JoinGonka API key: If you don't have a key yet, register at gate.joingonka.ai/register, get 10M free tokens, and create a key with the jg- prefix in the Dashboard.
Step 2: Configure Roo Code (OpenAI Compatible)
Open the Roo Code panel and go to settings (gear icon). In the provider section, set:
- API Provider — select
OpenAI Compatible. - Base URL —
https://gate.joingonka.ai/v1 - API Key —
jg-your-key - Model (Model ID) —
Qwen/Qwen3-235B-A22B-Instruct-2507-FP8
Below, in the Model Configuration block, you can manually refine model parameters:
- Context Window —
131072(128K tokens). - Max Output Tokens —
8192for Qwen3-235B (Gateway ceiling). For Kimi K2.6, set3072; for MiniMax M2.7, set4096. - Input Price / Output Price — you can set actual rates (≈$0.0005 per 1M input, output ×3) so that Roo Code correctly calculates the cost of tasks directly in the interface.
Important about tool calling: Roo Code uses only native tool calling—there is no XML fallback like in older agents. Therefore, the model must support function calling. The default Qwen3-235B through our Gateway supports native tool calling—Roo Code works with it out of the box.
Verification: In Roo Code chat, type “Create a file hello.py with a function that prints Hello World.” The agent will suggest creating the file and show a diff for approval.
Comparing Agent Session Costs
Roo Code is an agentic tool: it doesn't respond with a single message but performs a task—reads files, writes code, runs tests, fixes bugs. Each action is a model call. Let's compare the cost of typical sessions:
| Task | Tokens | Anthropic Claude | OpenAI GPT | JoinGonka Gonka |
|---|---|---|---|---|
| Simple bug fix | ~5M | $15 — $75 | $12 — $50 | $0.005 |
| New feature (2-3 files) | ~20M | $60 — $300 | $50 — $200 | $0.02 |
| Module refactoring | ~50M | $150 — $750 | $125 — $500 | $0.05 |
| Full development session (4h) | ~100M | $300 — $1,500 | $250 — $1,000 | $0.10 |
With JoinGonka Gateway, Roo Code becomes an everyday tool—you can use it for every ticket, every bug, every feature, without worrying about the bill. 10M free tokens at startup are enough for dozens of tasks.
Model parameters (all have 128K context = 131072 tokens): Qwen3-235B — up to 8192 tokens of response; Kimi K2.6 — up to 3072; MiniMax M2.7 — up to 4096. If max_tokens for a non-stream request is not specified, the Gateway will default to returning up to 1500 tokens. Roo Code automatically breaks down long generations into steps.
How Roo Code differs from Cline: modes and Anthropic format
Roo Code is a fork of Cline, but with significant differences that change the workflow:
- Modes: Switch the agent's role to match the task—Architect for planning, Code for writing code, Ask for project questions, Debug for error searching. You can create custom modes with separate instructions and approved tool sets.

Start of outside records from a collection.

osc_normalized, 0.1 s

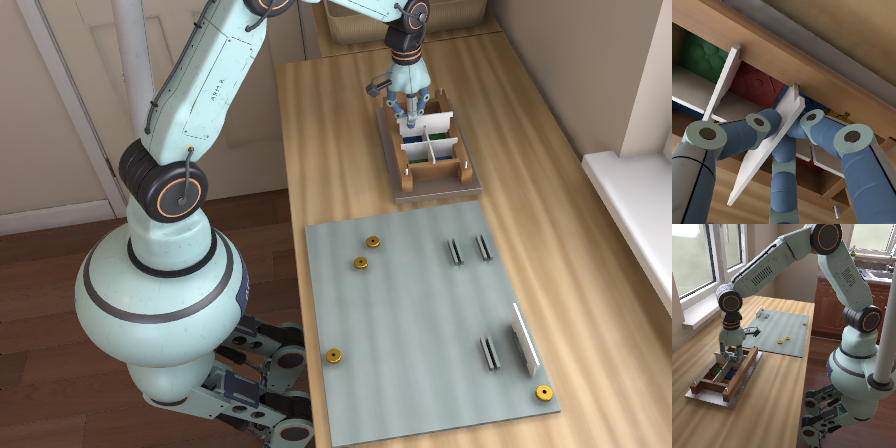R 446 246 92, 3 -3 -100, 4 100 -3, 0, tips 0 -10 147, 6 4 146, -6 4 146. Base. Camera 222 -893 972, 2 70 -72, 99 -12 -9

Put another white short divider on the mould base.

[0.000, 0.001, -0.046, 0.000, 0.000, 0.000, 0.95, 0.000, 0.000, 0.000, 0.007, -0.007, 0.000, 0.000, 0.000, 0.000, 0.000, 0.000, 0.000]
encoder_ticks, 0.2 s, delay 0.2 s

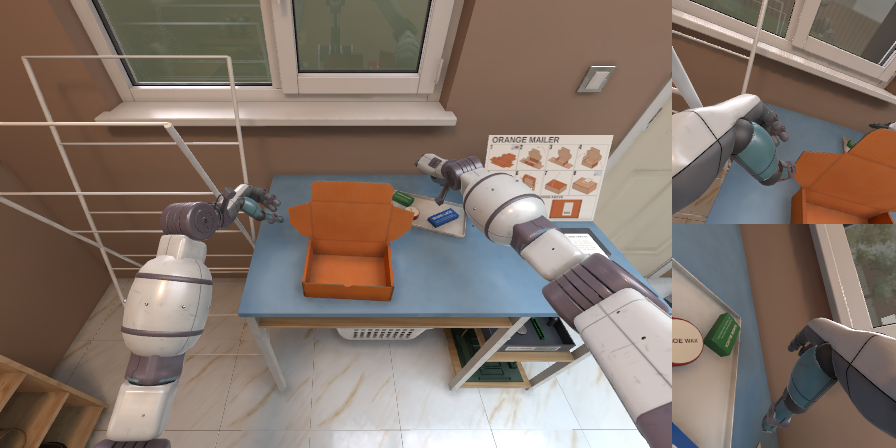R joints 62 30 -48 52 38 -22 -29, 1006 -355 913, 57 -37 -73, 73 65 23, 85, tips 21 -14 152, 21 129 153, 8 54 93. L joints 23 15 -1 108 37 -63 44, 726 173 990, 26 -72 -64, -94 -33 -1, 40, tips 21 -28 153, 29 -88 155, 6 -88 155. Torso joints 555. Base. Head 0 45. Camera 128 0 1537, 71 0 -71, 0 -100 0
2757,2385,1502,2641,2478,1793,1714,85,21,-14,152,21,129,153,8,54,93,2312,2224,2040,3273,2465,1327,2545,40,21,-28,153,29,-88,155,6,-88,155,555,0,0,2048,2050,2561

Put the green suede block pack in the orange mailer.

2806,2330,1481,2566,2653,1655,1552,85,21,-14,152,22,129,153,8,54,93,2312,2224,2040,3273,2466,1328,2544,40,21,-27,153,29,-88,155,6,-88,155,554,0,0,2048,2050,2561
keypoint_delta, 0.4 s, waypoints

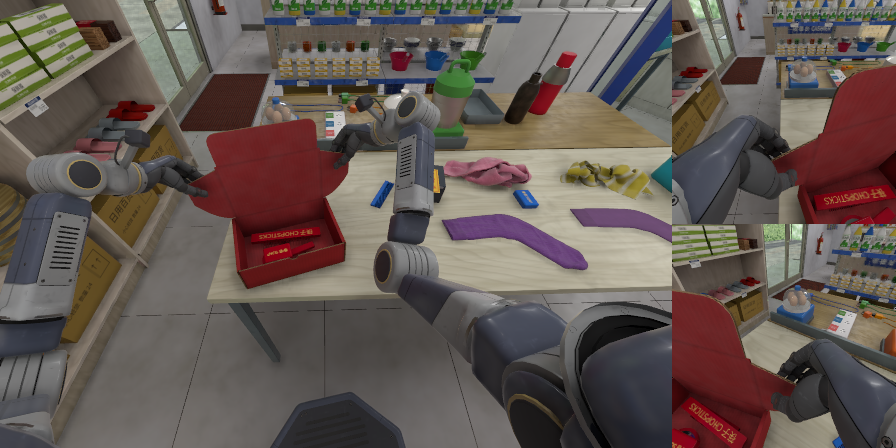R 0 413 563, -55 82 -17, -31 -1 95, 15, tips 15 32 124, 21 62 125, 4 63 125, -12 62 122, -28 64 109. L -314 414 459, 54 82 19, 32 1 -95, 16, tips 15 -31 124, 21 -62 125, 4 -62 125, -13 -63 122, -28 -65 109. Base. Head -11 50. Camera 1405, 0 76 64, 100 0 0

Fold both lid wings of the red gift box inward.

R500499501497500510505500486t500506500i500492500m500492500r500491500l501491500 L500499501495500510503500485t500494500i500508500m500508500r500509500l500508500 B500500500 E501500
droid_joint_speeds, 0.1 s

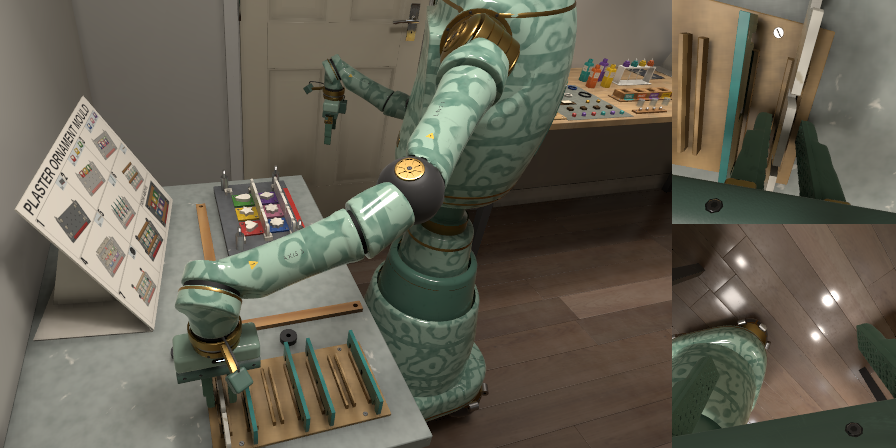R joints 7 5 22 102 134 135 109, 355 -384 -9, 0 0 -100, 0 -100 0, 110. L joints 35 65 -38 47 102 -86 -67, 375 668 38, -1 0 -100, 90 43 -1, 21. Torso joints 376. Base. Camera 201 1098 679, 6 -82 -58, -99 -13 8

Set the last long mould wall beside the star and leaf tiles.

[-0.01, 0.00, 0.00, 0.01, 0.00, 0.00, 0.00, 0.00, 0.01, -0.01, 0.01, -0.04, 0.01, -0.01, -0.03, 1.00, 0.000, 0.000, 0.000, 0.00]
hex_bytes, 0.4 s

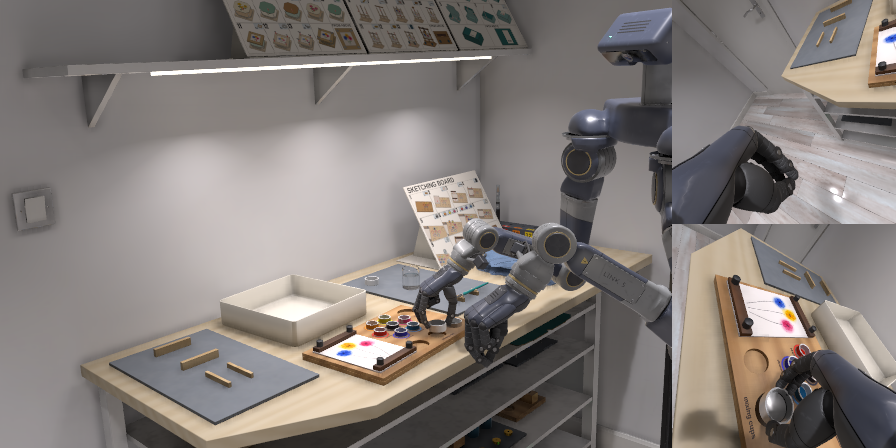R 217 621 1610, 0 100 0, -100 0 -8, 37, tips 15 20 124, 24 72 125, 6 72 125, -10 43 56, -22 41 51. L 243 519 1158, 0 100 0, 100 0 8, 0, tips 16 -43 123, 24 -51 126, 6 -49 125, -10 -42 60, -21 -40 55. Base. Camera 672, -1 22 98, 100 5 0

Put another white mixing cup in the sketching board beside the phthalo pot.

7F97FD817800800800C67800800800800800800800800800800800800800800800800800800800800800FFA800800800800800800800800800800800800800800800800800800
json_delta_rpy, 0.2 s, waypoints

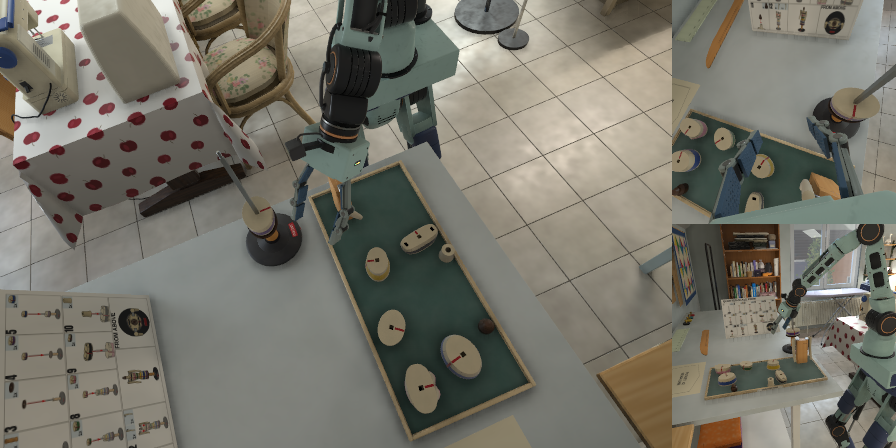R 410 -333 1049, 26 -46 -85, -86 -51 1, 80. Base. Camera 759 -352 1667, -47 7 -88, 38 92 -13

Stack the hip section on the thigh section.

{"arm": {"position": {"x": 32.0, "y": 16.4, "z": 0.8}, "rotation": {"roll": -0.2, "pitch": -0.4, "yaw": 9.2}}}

- Native tool calling only: Unlike agents with text/XML parsing, Roo Code sends tools according to the native OpenAI
toolsschema and receives calls as separate events—lower latency and more reliable results. The downside: the model must support function calling (Qwen3-235B through our Gateway supports it). - Custom instructions and profiles: Project rules (e.g., via a rules file in the repository) and several saved provider configurations that are easy to switch between.
Connecting via Anthropic format. If you want to use our /v1/messages endpoint instead of the OpenAI format: In settings, select API Provider → Anthropic, check "Use custom base URL" and specify https://gate.joingonka.ai, paste the same jg-your-key into the Anthropic API Key field, then specify the model name (e.g., Qwen/Qwen3-235B-A22B-Instruct-2507-FP8). The key and balance are shared for both formats; native tool_use in Anthropic mode also passes through the Gateway.